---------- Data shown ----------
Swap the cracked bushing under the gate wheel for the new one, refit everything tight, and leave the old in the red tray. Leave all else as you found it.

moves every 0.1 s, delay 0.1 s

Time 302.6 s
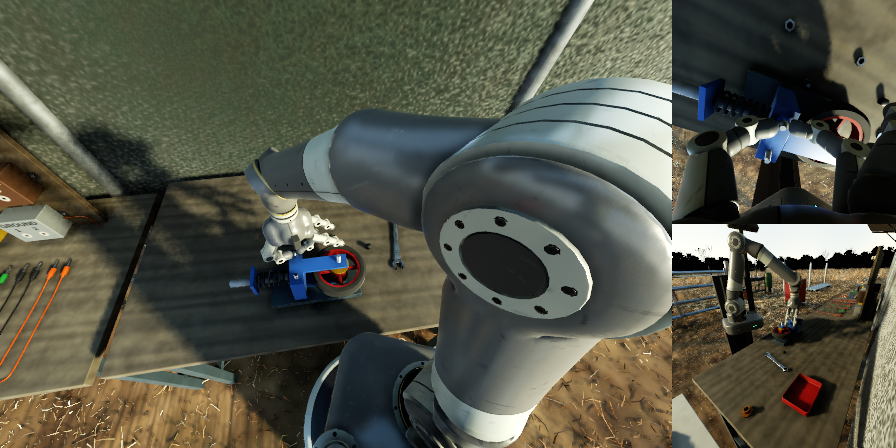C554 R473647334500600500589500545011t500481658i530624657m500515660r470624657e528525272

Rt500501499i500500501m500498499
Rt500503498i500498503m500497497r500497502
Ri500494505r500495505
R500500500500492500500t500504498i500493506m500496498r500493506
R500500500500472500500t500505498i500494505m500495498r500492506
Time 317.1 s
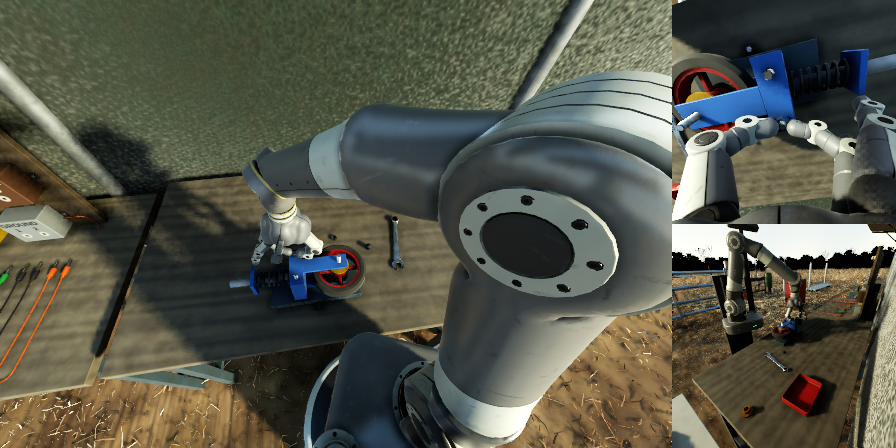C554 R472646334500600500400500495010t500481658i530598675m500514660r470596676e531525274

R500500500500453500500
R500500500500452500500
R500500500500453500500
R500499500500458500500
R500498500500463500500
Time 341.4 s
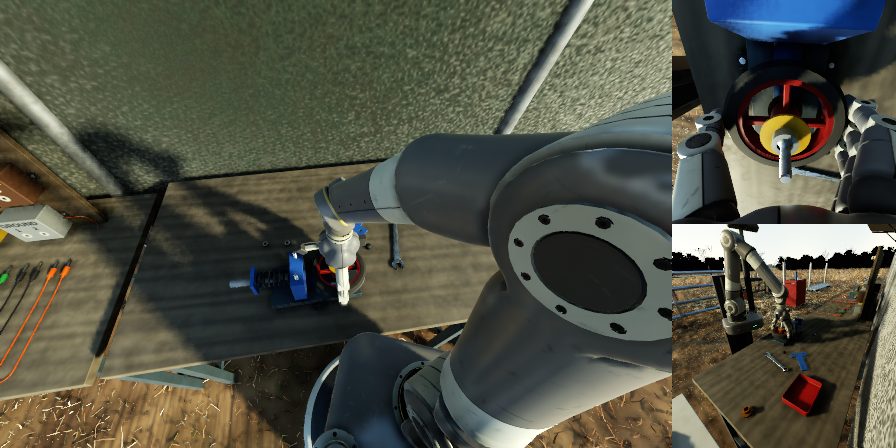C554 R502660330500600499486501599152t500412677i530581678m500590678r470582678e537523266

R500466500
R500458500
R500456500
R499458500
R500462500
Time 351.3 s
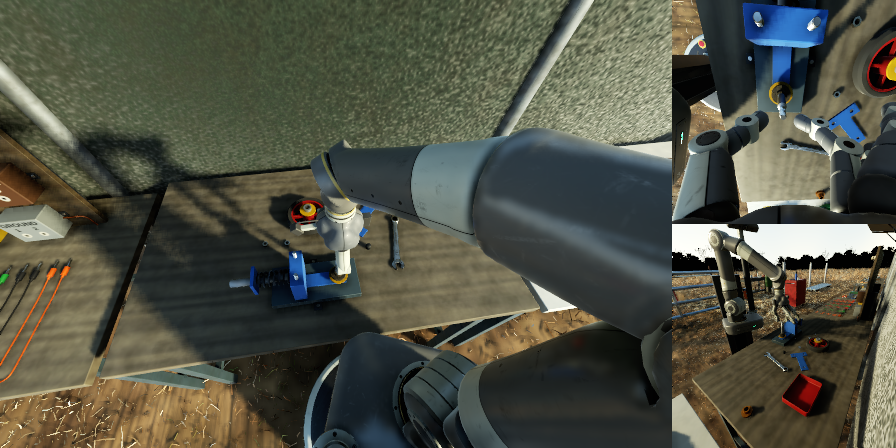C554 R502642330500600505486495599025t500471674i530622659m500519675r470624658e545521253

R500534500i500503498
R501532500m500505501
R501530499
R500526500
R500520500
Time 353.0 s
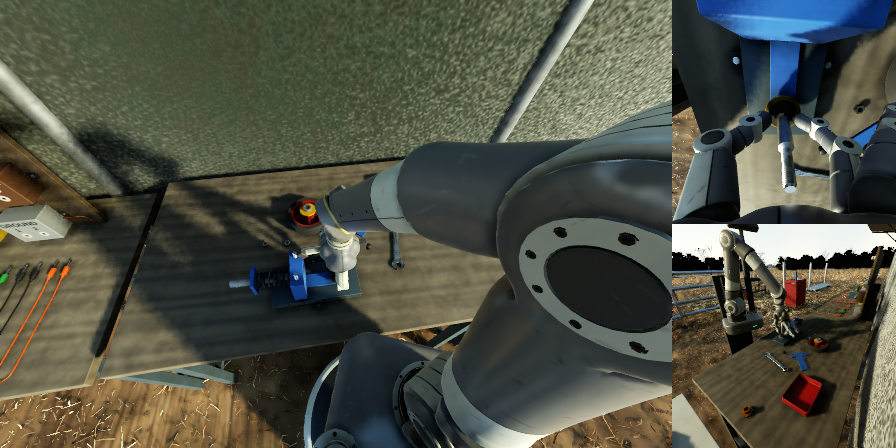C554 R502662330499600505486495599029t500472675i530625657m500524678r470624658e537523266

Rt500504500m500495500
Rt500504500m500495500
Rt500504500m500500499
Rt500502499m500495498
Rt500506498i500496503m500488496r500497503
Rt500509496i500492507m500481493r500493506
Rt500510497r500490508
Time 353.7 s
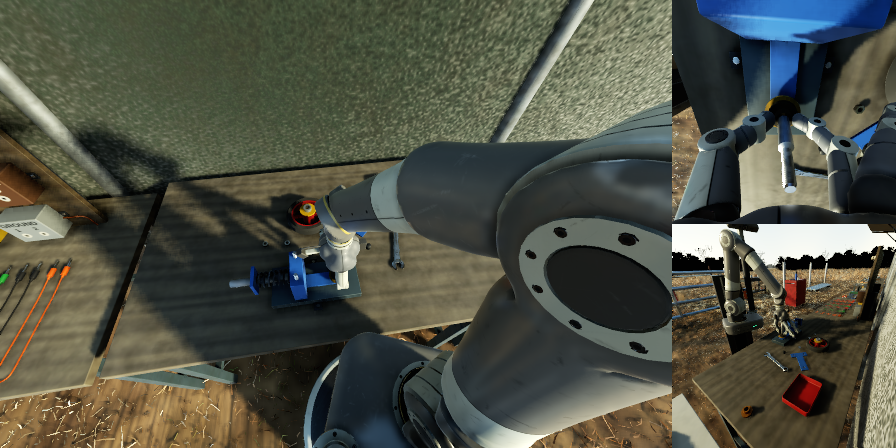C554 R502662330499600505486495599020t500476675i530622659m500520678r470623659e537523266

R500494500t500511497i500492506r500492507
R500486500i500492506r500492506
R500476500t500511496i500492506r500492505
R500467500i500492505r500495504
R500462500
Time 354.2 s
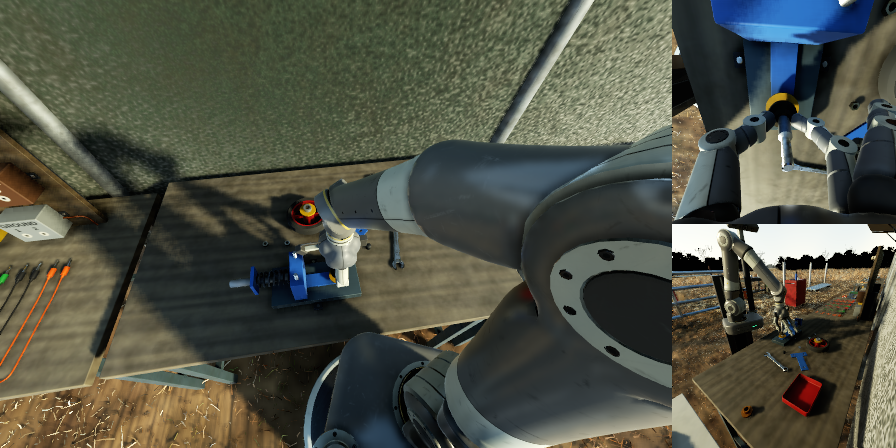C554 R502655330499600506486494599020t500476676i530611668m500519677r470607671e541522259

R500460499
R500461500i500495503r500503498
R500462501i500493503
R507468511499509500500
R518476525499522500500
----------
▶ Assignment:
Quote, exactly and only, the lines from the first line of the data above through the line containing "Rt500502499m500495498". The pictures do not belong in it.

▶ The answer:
Swap the cracked bushing under the gate wheel for the new one, refit everything tight, and leave the old in the red tray. Leave all else as you found it.

moves every 0.1 s, delay 0.1 s

Time 302.6 s
C554 R473647334500600500589500545011t500481658i530624657m500515660r470624657e528525272

Rt500501499i500500501m500498499
Rt500503498i500498503m500497497r500497502
Ri500494505r500495505
R500500500500492500500t500504498i500493506m500496498r500493506
R500500500500472500500t500505498i500494505m500495498r500492506
Time 317.1 s
C554 R472646334500600500400500495010t500481658i530598675m500514660r470596676e531525274

R500500500500453500500
R500500500500452500500
R500500500500453500500
R500499500500458500500
R500498500500463500500
Time 341.4 s
C554 R502660330500600499486501599152t500412677i530581678m500590678r470582678e537523266

R500466500
R500458500
R500456500
R499458500
R500462500
Time 351.3 s
C554 R502642330500600505486495599025t500471674i530622659m500519675r470624658e545521253

R500534500i500503498
R501532500m500505501
R501530499
R500526500
R500520500
Time 353.0 s
C554 R502662330499600505486495599029t500472675i530625657m500524678r470624658e537523266

Rt500504500m500495500
Rt500504500m500495500
Rt500504500m500500499
Rt500502499m500495498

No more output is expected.